İÇMEDEN SARHOŞ OLMAK!

Alkol satışlarına getirilen yasaklar, zihinlerimizde çağrışımlar yaptı.Cumhurbaşkanı Sayın Recep Tayyip Erdoğan, alkol yasağını savunurken 'KAFASI KIYAK NESİL İSTEMİYORUZ!' buyurmuş.

Alkol satışlarına getirilen yasaklar, zihinlerimizde çağrışımlar yaptı. Cumhurbaşkanı Sayın Recep Tayyip Erdoğan, alkol yasağını savunurken

“KAFASI KIYAK NESİL İSTEMİYORUZ!”

buyurmuş. Bizim nükteleriyle meşhur Siirtli bir Kadrimiz vardı. Merhum:

-Sarhoş olmak için içmeye ne gerek. Eline fileni al, çarşı pazara çık, sebzelerin, meyvelerin, zaruri ihtiyaç maddelerinin fiyatlarını sor, zaten içmeden sarhoş olacaksın! derdi.

Bir de grevlere, gösterilere katılanların söylemlerine kulak verelim:

-Yediğimiz coplardan, biber gazından, üzerimize sıkılan tazyikli sudan zaten ayık kalamıyoruz ki! İçki içmeye ne lüzum!

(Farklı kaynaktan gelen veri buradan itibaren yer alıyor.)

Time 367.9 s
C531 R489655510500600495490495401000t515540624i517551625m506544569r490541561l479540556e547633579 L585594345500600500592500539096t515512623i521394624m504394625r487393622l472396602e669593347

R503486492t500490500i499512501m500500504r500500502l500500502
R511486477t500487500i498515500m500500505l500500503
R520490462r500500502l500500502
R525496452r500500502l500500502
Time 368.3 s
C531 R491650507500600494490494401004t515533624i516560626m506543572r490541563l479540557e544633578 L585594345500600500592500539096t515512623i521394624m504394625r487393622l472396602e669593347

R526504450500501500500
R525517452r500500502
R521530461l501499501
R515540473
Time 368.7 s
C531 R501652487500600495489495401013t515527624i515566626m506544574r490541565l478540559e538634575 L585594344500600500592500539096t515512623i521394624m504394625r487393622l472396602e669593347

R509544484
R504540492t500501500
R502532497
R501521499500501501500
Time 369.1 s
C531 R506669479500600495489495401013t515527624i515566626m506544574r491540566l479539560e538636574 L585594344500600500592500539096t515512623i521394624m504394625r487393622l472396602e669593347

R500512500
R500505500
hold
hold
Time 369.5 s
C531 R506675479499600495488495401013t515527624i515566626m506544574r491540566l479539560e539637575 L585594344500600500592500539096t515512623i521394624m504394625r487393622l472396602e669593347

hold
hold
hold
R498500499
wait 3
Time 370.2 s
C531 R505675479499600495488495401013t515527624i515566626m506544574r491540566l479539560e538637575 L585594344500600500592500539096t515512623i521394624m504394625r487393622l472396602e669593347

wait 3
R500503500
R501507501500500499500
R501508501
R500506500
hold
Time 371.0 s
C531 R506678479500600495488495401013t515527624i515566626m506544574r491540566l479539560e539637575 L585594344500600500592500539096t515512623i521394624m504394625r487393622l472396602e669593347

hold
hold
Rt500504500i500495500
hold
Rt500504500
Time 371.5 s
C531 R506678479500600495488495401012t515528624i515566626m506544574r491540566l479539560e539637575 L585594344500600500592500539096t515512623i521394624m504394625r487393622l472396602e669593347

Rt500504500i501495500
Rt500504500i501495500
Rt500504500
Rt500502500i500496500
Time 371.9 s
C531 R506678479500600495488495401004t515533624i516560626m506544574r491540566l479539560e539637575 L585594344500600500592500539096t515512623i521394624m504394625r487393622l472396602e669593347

Hem içkilerle, sarhoşlarla uğraşmak yeni bir durum değil. Geçmiş yıllarda da İslam coğrafyasında içkiyi yasaklamak isteyenler olmuştur.  Bunların içinde en bilineni Osmanlı Sultanlarından 4. Murat’tır. İçkiye ve tütüne karşı savaş açmasına karşılık, kendisinin bir numaralı içici olduğu ve bu yüzden genç yaşta vefat ettiği tarihe düşülen notlar arasındadır.

Yeri gelmişken, 4. Murat’la ilgili bir anekdotla yazımızı noktalayalım:

Tebdili kıyafet eden 4. Murat, meyhane gibi kullanıldığını duyduğu bir yere gider. Meyhane sahibi yağlı bir müşteri zannederek yanına yaklaşır ve sorar:

-Beyzadem tütün mü, şarap mı istersin!

Muhatabının ne şarap, ne tütün istemediğini gören meyhaneci, 4. Murat’ın tebdil-i kıyafet gezdiğine dair haberleri anımsayarak, bu defa, biraz da korkuyla:

-Beyzadem, adını bağışlar mısın? der.

Padişah, yine kimliğini açıklamaz ve tek kelimeyle cevap verir.

-Murat!

Meyhaneciyi bu defa büyük bir telaşla ve titrek bir sesle:

-Adının sonunda “HAN” var mı? der.

Sultan Murat, gayet sakin bir şekilde cevap verir:

-Evet, var!

Konuştuğu kişinin, tebdil-i kıyafet etmiş Sultan Murat Han olduğunu anlayan Meyhaneci, son bir çırpınışla:

-Ey cemaat, buyur cenaze namazına! diyerek korkudan yere düşer ve bayılır!

Bu durum, 4. Murat’ın rikkatine dokunmuş olacak ki, meyhaneciyi affeder!

Diyeceğimiz şu ki, içkiye yasak getirilirse, kaçak satışlara vize çıkarılmış olur. İçen, bu defa gizli olarak ve belki de, zararlı, zehirli içkiler içerek ölüm riskiyle karşılaşabilir.

Evet, dinimize göre içkinin imal edilmesi alımı, satımı, hatta hamaliyesi bile haramdır. Amma alımı, satımı, hamaliyesi bile haram olan içki satışından vergi, KDV ve benzeri vergiler, bizzat devlet tarafından alınmakta. Bu bakımdan, içkiyle ilgili yasaklar dini bir kılıfa uydurulmak isteniyorsa “Bu ne perhiz, ne lahana turşusu” demek gerekmez mi?

Dini bir kuralı uyguladığın iddiasındaysan, imalatını, alımını, satışını, nakliyesini yasakla bakalım! Tabii, gücün yetiyorsa!